Lunch doesn’t usually happen at 11am, but MIT economics professor Daron Acemoglu is an efficient man. We are meeting early and close to his office in Cambridge, Massachusetts, so that he can jet off immediately afterwards to record a podcast to discuss his new book. Our venue, a Hunan restaurant called Sumiao, is something rare and wonderful for Boston, and indeed much of the Eastern Seaboard — a really good Chinese place.

“This opened up before the pandemic,” says Acemoglu, “and it was just like, ‘Oh my God, my utility has just shot up!’” Spoken like a true economist.

Acemoglu’s utility is so high that the restaurant has opened early just for us. “Hello professor!” the waiting staff say, greeting Acemoglu and seating us in a special room at the back, where we have a great view of the open kitchen.

Acemoglu is clearly famous here, but he’s also famous in political economy circles worldwide.
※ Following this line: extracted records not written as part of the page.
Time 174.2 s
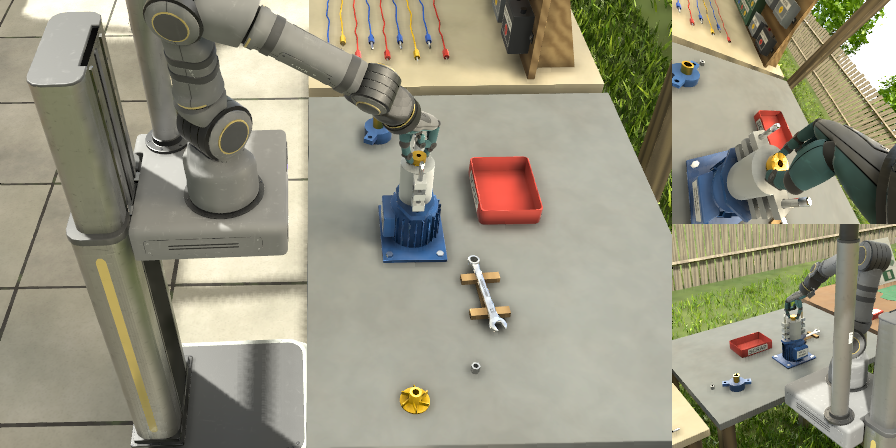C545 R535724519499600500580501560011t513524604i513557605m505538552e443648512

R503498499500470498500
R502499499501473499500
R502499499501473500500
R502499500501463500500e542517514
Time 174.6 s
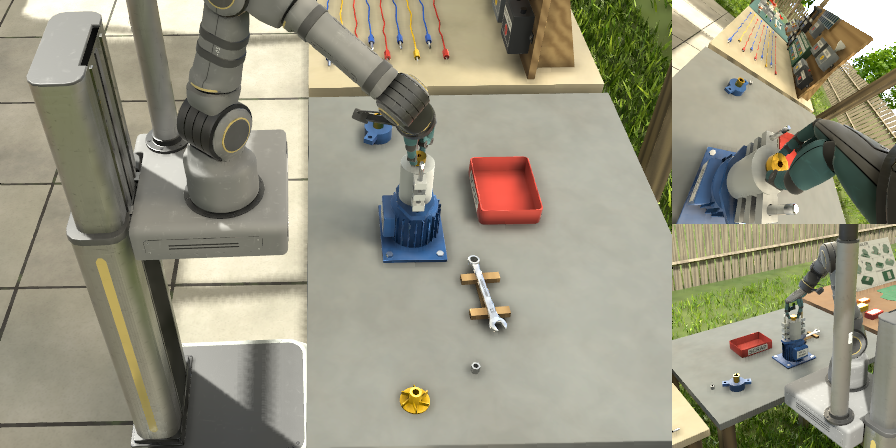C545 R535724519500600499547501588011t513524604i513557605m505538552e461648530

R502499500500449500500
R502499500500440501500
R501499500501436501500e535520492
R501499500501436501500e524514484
He’s won the John Bates Clark Medal, often a precursor to the Nobel Prize, and his expertise in linking together politics, economics and technology puts him front and centre in nearly every global policy discussion these days. His latest book, Power and Progress, is a critique of the past millennium of technological progress, co-written with fellow MIT professor Simon Johnson.
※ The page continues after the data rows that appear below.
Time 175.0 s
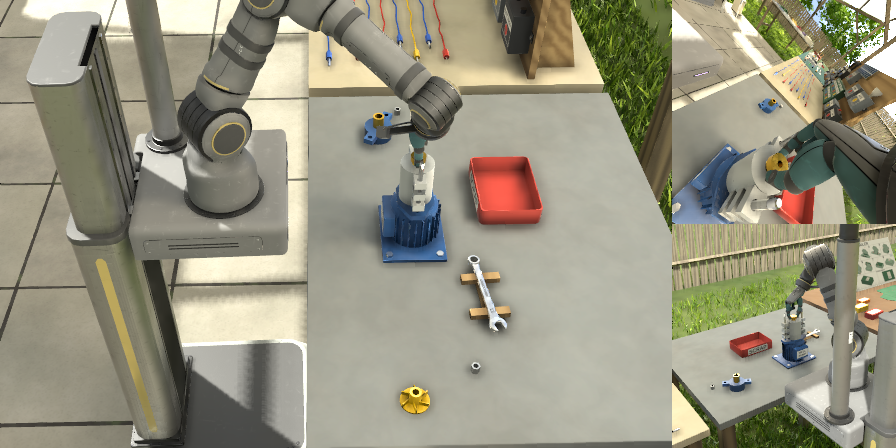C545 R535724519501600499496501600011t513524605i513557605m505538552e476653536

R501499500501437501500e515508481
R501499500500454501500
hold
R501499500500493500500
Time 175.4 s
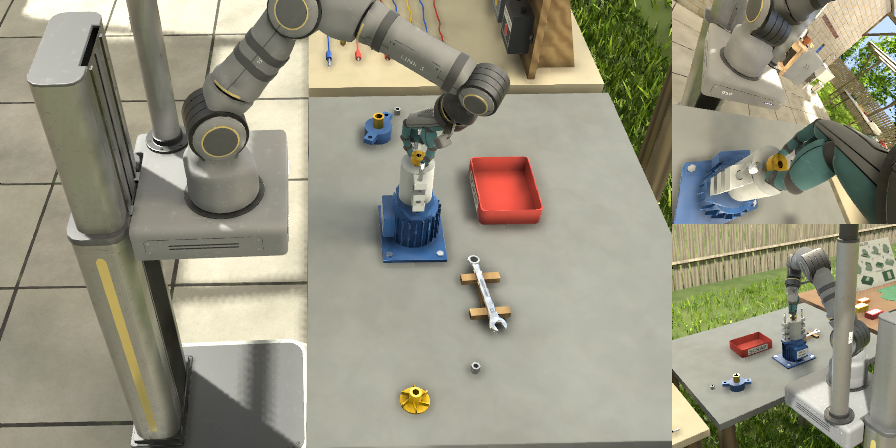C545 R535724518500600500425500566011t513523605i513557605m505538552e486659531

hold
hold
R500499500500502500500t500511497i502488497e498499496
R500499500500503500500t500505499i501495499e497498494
I settle in for a discussion about why technology isn’t always a win-win for labour, wages or human development if proper incentives and regulatory safeguards aren’t in place. But we immediately fall into another conversation about a shared topic of interest — Turkey.

Acemoglu, who is ethnically Armenian, was born in Istanbul in 1967 and grew up there. My father is Turkish, and my paternal side hails from Trabzon, on the Black Sea, where Turks mixed with Pontic Greeks, Caucasus peoples and any number of ethnic minorities, a melting pot that belies the nationalism plaguing the country right now.

I ask Acemoglu what it was like growing up Armenian in Turkey. “There were various levels of discrimination, but I never felt insecure or unsafe,” he says. Still, he adds, “You’re different, and you recognise that.”

I observe that the Turkish economist Dani Rodrik — who teaches a stone’s throw away at Harvard — once told me that being from Turkey was one of the reasons he became an early questioner of the Washington Consensus. This was the view that neoliberal globalisation would lift all boats, all the time (it created more wealth than ever before, but also more in-country inequality).

Did place influence Acemoglu in a similar way? He nods. “It’s all about place and history. I was in school [in Turkey] at the end of the military regime. I saw democracy wasn’t functioning and that the economy was in trouble. My not-so-sophisticated 16-year-old mind was wondering, ‘What’s the connection between these things?’ So I said ‘OK, I’m going to study economics to try and find out.’”

His 2019 book, The Narrow Corridor, examined the balance between state strength and the strength of society, as measured by things such as civil organisations, collective action and the media. “Those things have always been very weak in Turkey, because the Ottoman Empire was a top-down empire,” Acemoglu says, observing that the bottom-up flourishing of politics that followed the empire’s collapse was quickly recentralised by Mustafa Kemal Atatürk. As for Recep Tayyip Erdoğan’s strong first-round showing in Turkey’s presidential election, Acemoglu says simply: “It’s a sad day for Turkey.” 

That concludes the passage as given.